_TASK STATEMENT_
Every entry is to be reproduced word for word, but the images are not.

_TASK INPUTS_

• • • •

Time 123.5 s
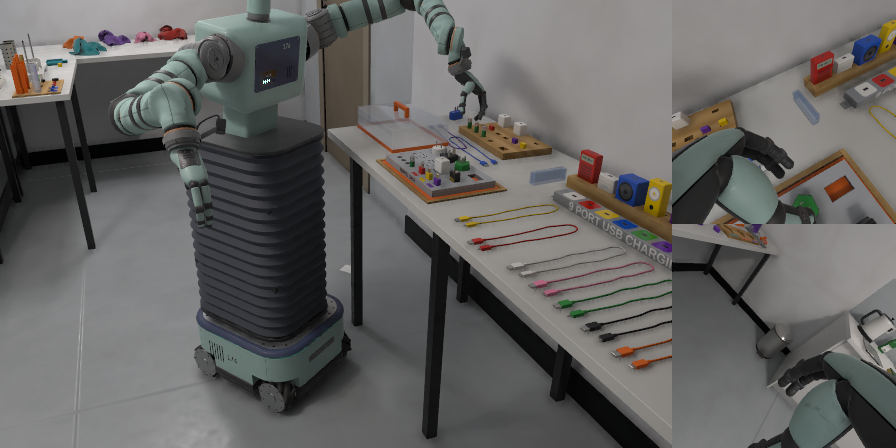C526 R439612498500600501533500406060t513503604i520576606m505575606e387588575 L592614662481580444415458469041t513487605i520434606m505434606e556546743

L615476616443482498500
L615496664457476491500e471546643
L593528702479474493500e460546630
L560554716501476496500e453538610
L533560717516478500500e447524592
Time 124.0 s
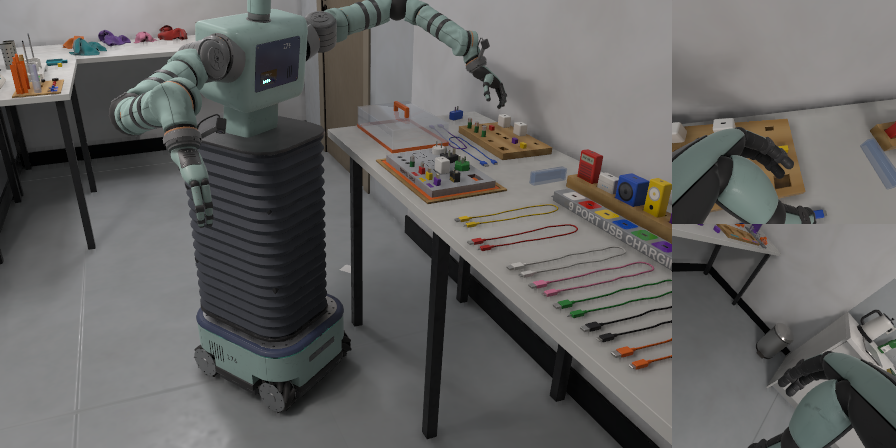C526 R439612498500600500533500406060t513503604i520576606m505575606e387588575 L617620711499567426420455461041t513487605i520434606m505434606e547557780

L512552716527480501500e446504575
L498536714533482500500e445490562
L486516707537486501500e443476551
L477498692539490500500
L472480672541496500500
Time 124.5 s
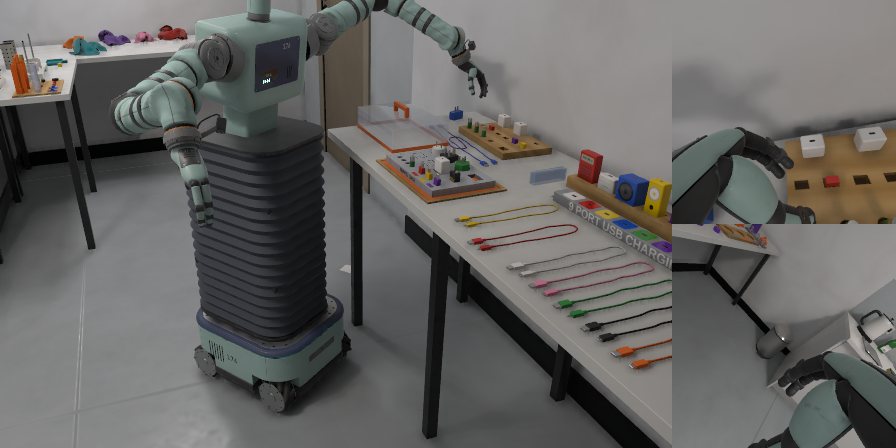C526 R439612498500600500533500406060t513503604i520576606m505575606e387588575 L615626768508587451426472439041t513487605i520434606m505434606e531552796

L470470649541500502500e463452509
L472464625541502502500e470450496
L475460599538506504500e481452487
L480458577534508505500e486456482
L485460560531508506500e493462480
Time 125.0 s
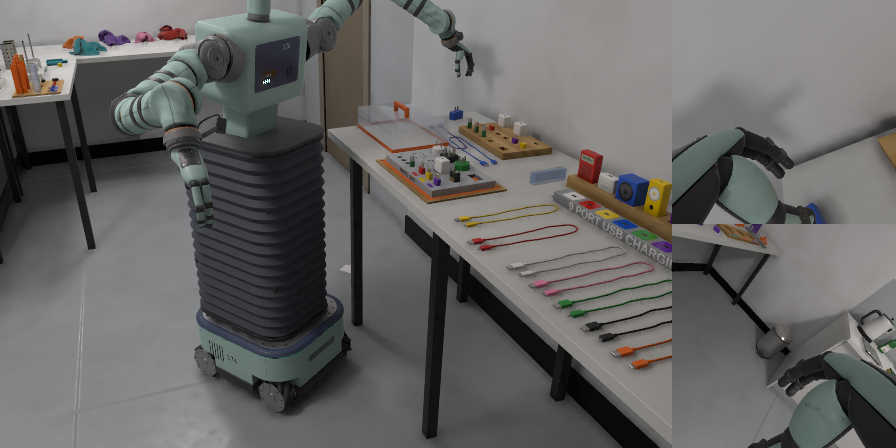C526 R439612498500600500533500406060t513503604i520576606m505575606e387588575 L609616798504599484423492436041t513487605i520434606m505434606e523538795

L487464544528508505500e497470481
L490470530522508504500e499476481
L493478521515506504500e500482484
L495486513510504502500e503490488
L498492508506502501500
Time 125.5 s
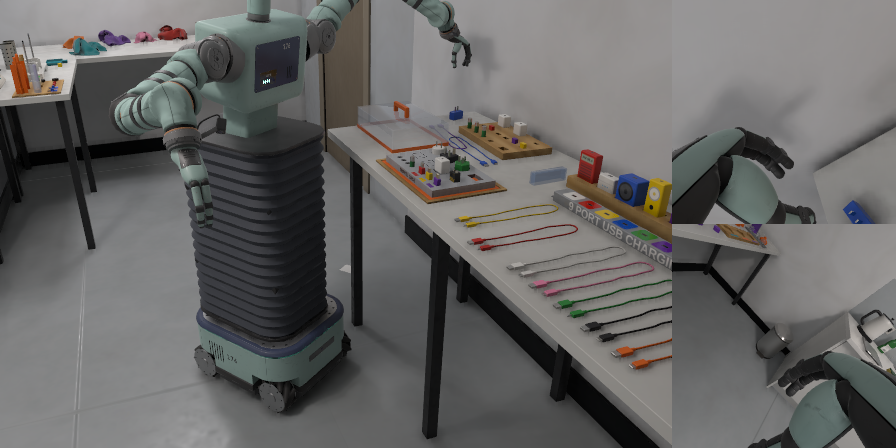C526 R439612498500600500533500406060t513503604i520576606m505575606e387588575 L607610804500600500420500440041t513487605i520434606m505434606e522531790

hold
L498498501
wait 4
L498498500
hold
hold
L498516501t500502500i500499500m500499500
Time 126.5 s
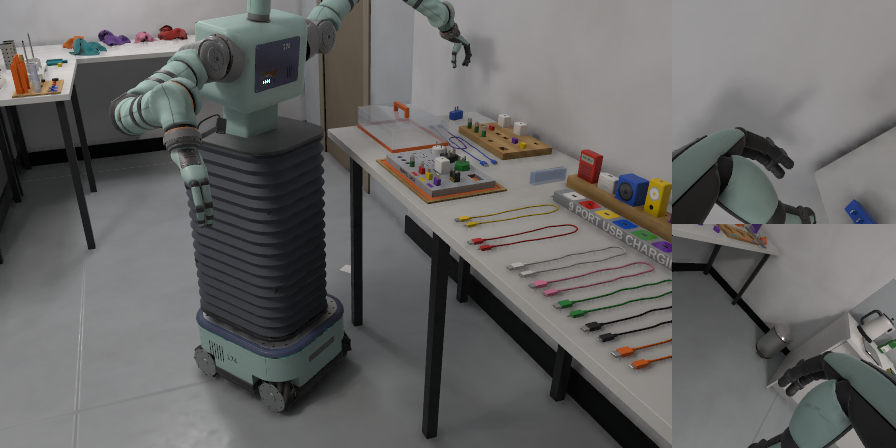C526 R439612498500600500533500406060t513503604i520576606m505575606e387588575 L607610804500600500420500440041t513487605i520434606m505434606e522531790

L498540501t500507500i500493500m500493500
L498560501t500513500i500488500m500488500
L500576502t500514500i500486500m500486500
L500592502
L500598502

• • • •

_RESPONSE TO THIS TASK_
Time 123.5 s
C526 R439612498500600501533500406060t513503604i520576606m505575606e387588575 L592614662481580444415458469041t513487605i520434606m505434606e556546743

L615476616443482498500
L615496664457476491500e471546643
L593528702479474493500e460546630
L560554716501476496500e453538610
L533560717516478500500e447524592
Time 124.0 s
C526 R439612498500600500533500406060t513503604i520576606m505575606e387588575 L617620711499567426420455461041t513487605i520434606m505434606e547557780

L512552716527480501500e446504575
L498536714533482500500e445490562
L486516707537486501500e443476551
L477498692539490500500
L472480672541496500500
Time 124.5 s
C526 R439612498500600500533500406060t513503604i520576606m505575606e387588575 L615626768508587451426472439041t513487605i520434606m505434606e531552796

L470470649541500502500e463452509
L472464625541502502500e470450496
L475460599538506504500e481452487
L480458577534508505500e486456482
L485460560531508506500e493462480
Time 125.0 s
C526 R439612498500600500533500406060t513503604i520576606m505575606e387588575 L609616798504599484423492436041t513487605i520434606m505434606e523538795

L487464544528508505500e497470481
L490470530522508504500e499476481
L493478521515506504500e500482484
L495486513510504502500e503490488
L498492508506502501500
Time 125.5 s
C526 R439612498500600500533500406060t513503604i520576606m505575606e387588575 L607610804500600500420500440041t513487605i520434606m505434606e522531790

hold
L498498501
wait 4
L498498500
hold
hold
L498516501t500502500i500499500m500499500
Time 126.5 s
C526 R439612498500600500533500406060t513503604i520576606m505575606e387588575 L607610804500600500420500440041t513487605i520434606m505434606e522531790

L498540501t500507500i500493500m500493500
L498560501t500513500i500488500m500488500
L500576502t500514500i500486500m500486500
L500592502
L500598502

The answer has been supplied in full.